Lucid³

Lucid is a production-grade machine learning framework built for Apple Silicon. It exposes a PyTorch-compatible Python API backed by a custom C++ engine that runs natively on Apple's hardware stack — MLX on GPU and Apple Accelerate on CPU — with no NumPy dependency in its compute paths.

Version 3.0 is a complete rewrite. The Python-layer minimalism of earlier releases is preserved at the API surface, but underneath sits a fully engineered C++ engine with a typed exception hierarchy, a memory pool, determinism and thread-safety contracts, op fusion, and a direct Metal shader escape hatch. The result is a framework that is simultaneously a clean learning resource and a platform capable of running real training workloads on Apple Silicon hardware.

📑 Documentation | 🤗 Hugging Face | 📋 Changelog

🚀 What's New in 3.0

⚙️ Complete C++ engine rewrite

The entire numerical backend has been rewritten in C++ under a new layered architecture with clean interfaces and enforced dependency rules between each layer. A CI check validates the layer graph on every commit; a violation fails the build.
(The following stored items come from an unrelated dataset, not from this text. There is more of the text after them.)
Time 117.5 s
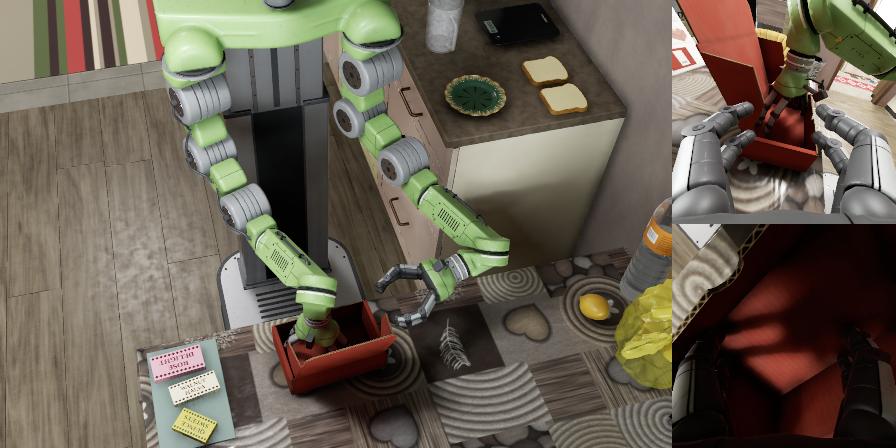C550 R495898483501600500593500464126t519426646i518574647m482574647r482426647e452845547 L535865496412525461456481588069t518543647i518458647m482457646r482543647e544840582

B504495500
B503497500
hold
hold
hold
The engine now contains 260+ ops across unary, binary, reduction, shape, indexing, convolution, pooling, attention, and BLAS families. Every op carries a name, version, AMP policy, and determinism flag, enabling checkpoint compatibility across releases.

📦 New Python sub-packages

Package	Functions	Notes
`lucid.fft`	22	Full DFT surface: `fft`/`ifft`/`rfft`/`irfft`, 2D + N-D variants, Hermitian forms, `fftshift`/`fftfreq`
`lucid.signal.windows`	12	Bartlett, Blackman, Gaussian, Kaiser, Nuttall, Hann, Hamming, and more
`lucid.special`	38	Error functions, Bessel, gamma, digamma, polygamma, Hurwitz ζ, orthogonal polynomials
`lucid.distributions`	33 distributions + 16 transforms	Full `Distribution` base, constraints, KL registry, 20 analytical KL pairs, MC fallback
`lucid.linalg`	38	Decompositions (QR, SVD, Cholesky, Eigh, LU), norms, solvers, `matrix_exp`
`lucid.metal`	—	`lucid.metal.run_kernel` — Metal shader escape hatch for custom GPU kernels

🔌 NumPy independence

Lucid's core is now a standalone binary. import lucid and the full forward + backward + optimizer + save/load lifecycle work without NumPy installed. NumPy is an optional extra (pip install lucid[numpy]) used only at six explicit bridge boundaries: tensor conversion, .numpy(), _repr.py, _types.py, serialization state_dict, and the DataLoader ingest path.

🏛️ Production pillars

Nine production-grade capabilities that ship as first-class features rather than afterthoughts:

#	Pillar	Entry point
P1	Typed exception hierarchy	`LucidError` + 8 subclasses
P2	Memory accounting	`lucid.memory_stats(device)`
P3	Determinism contract	`lucid.set_deterministic(True)`
P4	Thread-safety	forward is thread-safe; backward is single-threaded per root
P5	Sanitizer-clean builds	`LUCID_BUILD_MODE=debug-asan` / `debug-ubsan`
P6	OpSchema versioning	Checkpoint forward-compatibility
P7	Mixed precision	`lucid.amp.autocast` + `GradScaler`
P8	Op-level profiler	`with lucid.profiler() as p: …`
P9	Inference-only C ABI	`liblucid_infer.dylib`

⚡ Op fusion

lucid.nn.functional.fused_linear_relu, fused_linear_gelu, and nn.FusedLinear dispatch to a fused kernel during inference and fall back to standard autograd during training, with no API-level branching required.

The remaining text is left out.